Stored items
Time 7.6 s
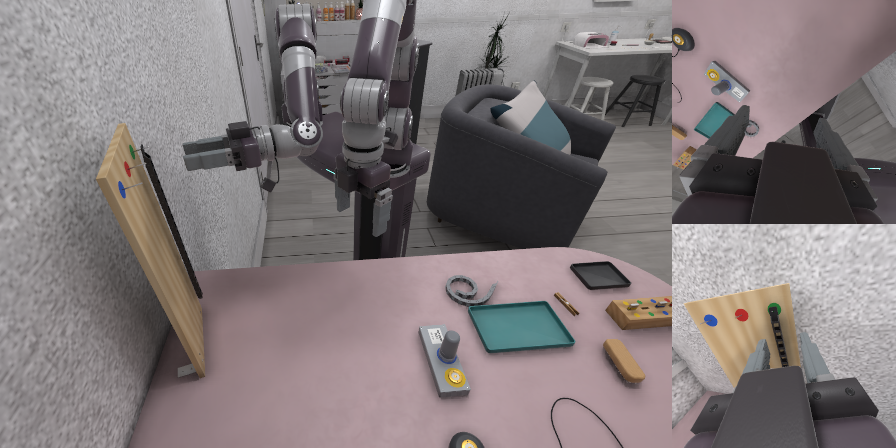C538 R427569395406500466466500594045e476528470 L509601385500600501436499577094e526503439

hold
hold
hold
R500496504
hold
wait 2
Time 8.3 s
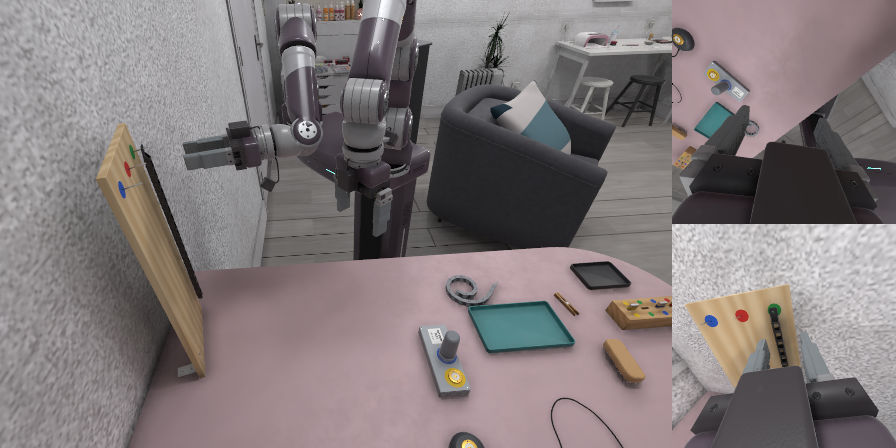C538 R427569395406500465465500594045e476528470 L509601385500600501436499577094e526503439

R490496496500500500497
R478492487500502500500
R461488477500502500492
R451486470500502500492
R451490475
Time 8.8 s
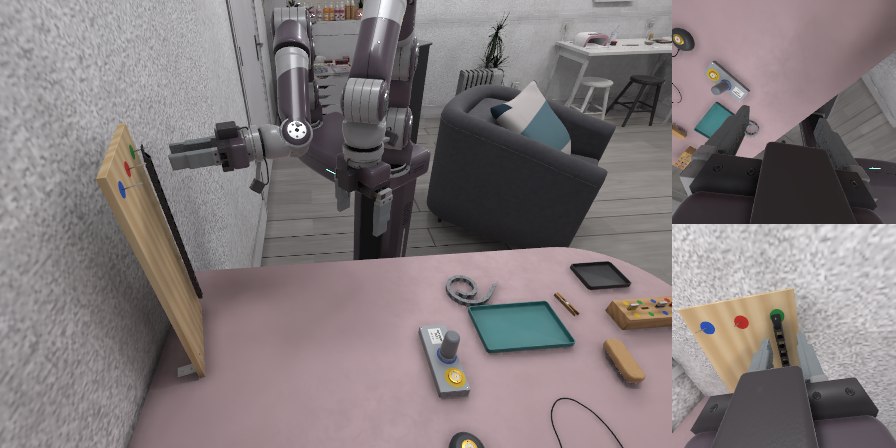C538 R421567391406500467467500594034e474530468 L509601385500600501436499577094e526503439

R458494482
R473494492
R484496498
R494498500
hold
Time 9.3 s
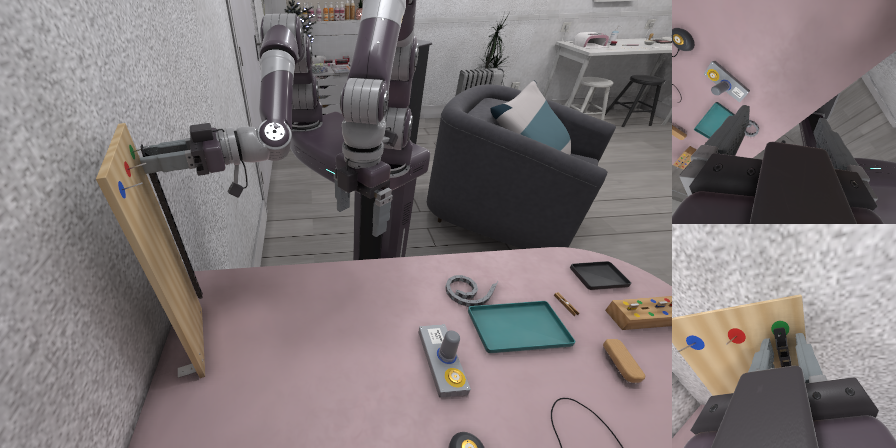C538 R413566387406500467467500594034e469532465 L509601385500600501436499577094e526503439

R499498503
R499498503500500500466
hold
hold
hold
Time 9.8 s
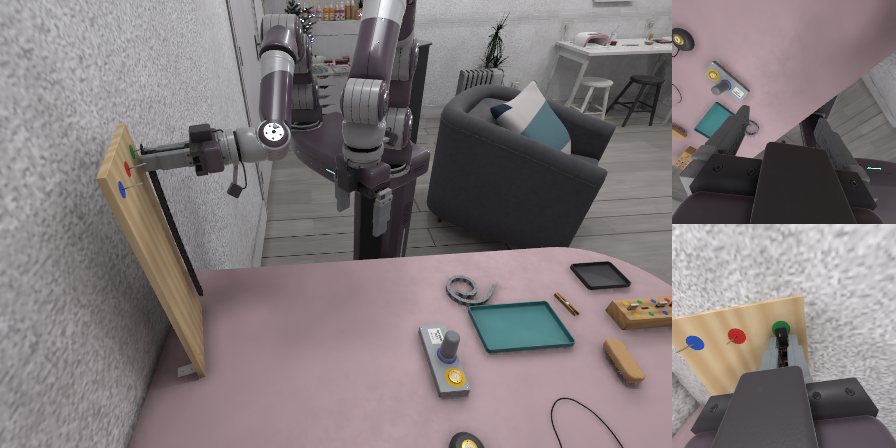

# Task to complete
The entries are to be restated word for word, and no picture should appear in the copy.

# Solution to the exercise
Time 7.6 s
C538 R427569395406500466466500594045e476528470 L509601385500600501436499577094e526503439

hold
hold
hold
R500496504
hold
wait 2
Time 8.3 s
C538 R427569395406500465465500594045e476528470 L509601385500600501436499577094e526503439

R490496496500500500497
R478492487500502500500
R461488477500502500492
R451486470500502500492
R451490475
Time 8.8 s
C538 R421567391406500467467500594034e474530468 L509601385500600501436499577094e526503439

R458494482
R473494492
R484496498
R494498500
hold
Time 9.3 s
C538 R413566387406500467467500594034e469532465 L509601385500600501436499577094e526503439

R499498503
R499498503500500500466
hold
hold
hold
Time 9.8 s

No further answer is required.